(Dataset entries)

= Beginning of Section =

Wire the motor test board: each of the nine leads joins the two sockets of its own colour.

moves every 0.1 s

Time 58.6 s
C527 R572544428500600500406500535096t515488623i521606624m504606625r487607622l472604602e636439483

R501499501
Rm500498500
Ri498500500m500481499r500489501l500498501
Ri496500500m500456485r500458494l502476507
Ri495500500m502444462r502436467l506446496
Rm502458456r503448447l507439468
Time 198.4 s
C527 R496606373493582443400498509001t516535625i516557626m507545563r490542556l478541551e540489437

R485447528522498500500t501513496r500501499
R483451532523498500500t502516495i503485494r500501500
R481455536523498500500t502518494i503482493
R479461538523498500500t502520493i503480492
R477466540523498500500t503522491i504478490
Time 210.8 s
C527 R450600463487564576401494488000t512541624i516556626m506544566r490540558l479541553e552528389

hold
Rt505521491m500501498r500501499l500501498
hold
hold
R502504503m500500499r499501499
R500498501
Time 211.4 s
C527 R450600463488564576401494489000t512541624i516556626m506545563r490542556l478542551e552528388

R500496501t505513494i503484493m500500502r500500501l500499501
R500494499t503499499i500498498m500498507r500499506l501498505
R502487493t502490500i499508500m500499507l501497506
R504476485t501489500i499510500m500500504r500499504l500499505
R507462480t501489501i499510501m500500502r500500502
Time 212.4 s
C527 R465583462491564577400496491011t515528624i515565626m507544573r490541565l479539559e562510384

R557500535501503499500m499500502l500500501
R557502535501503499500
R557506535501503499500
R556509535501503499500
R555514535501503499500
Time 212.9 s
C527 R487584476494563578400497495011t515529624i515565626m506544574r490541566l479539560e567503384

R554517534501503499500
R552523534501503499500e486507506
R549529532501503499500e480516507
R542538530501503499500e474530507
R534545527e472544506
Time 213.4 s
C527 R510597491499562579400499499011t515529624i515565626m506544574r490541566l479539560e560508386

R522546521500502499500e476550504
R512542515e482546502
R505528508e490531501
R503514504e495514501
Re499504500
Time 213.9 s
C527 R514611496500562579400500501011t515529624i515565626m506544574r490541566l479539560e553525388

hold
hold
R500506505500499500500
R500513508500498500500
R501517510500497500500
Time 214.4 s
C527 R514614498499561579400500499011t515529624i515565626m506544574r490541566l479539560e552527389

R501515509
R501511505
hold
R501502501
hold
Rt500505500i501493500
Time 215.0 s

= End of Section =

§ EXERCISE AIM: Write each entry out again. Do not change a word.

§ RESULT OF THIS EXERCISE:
Wire the motor test board: each of the nine leads joins the two sockets of its own colour.

moves every 0.1 s

Time 58.6 s
C527 R572544428500600500406500535096t515488623i521606624m504606625r487607622l472604602e636439483

R501499501
Rm500498500
Ri498500500m500481499r500489501l500498501
Ri496500500m500456485r500458494l502476507
Ri495500500m502444462r502436467l506446496
Rm502458456r503448447l507439468
Time 198.4 s
C527 R496606373493582443400498509001t516535625i516557626m507545563r490542556l478541551e540489437

R485447528522498500500t501513496r500501499
R483451532523498500500t502516495i503485494r500501500
R481455536523498500500t502518494i503482493
R479461538523498500500t502520493i503480492
R477466540523498500500t503522491i504478490
Time 210.8 s
C527 R450600463487564576401494488000t512541624i516556626m506544566r490540558l479541553e552528389

hold
Rt505521491m500501498r500501499l500501498
hold
hold
R502504503m500500499r499501499
R500498501
Time 211.4 s
C527 R450600463488564576401494489000t512541624i516556626m506545563r490542556l478542551e552528388

R500496501t505513494i503484493m500500502r500500501l500499501
R500494499t503499499i500498498m500498507r500499506l501498505
R502487493t502490500i499508500m500499507l501497506
R504476485t501489500i499510500m500500504r500499504l500499505
R507462480t501489501i499510501m500500502r500500502
Time 212.4 s
C527 R465583462491564577400496491011t515528624i515565626m507544573r490541565l479539559e562510384

R557500535501503499500m499500502l500500501
R557502535501503499500
R557506535501503499500
R556509535501503499500
R555514535501503499500
Time 212.9 s
C527 R487584476494563578400497495011t515529624i515565626m506544574r490541566l479539560e567503384

R554517534501503499500
R552523534501503499500e486507506
R549529532501503499500e480516507
R542538530501503499500e474530507
R534545527e472544506
Time 213.4 s
C527 R510597491499562579400499499011t515529624i515565626m506544574r490541566l479539560e560508386

R522546521500502499500e476550504
R512542515e482546502
R505528508e490531501
R503514504e495514501
Re499504500
Time 213.9 s
C527 R514611496500562579400500501011t515529624i515565626m506544574r490541566l479539560e553525388

hold
hold
R500506505500499500500
R500513508500498500500
R501517510500497500500
Time 214.4 s
C527 R514614498499561579400500499011t515529624i515565626m506544574r490541566l479539560e552527389

R501515509
R501511505
hold
R501502501
hold
Rt500505500i501493500
Time 215.0 s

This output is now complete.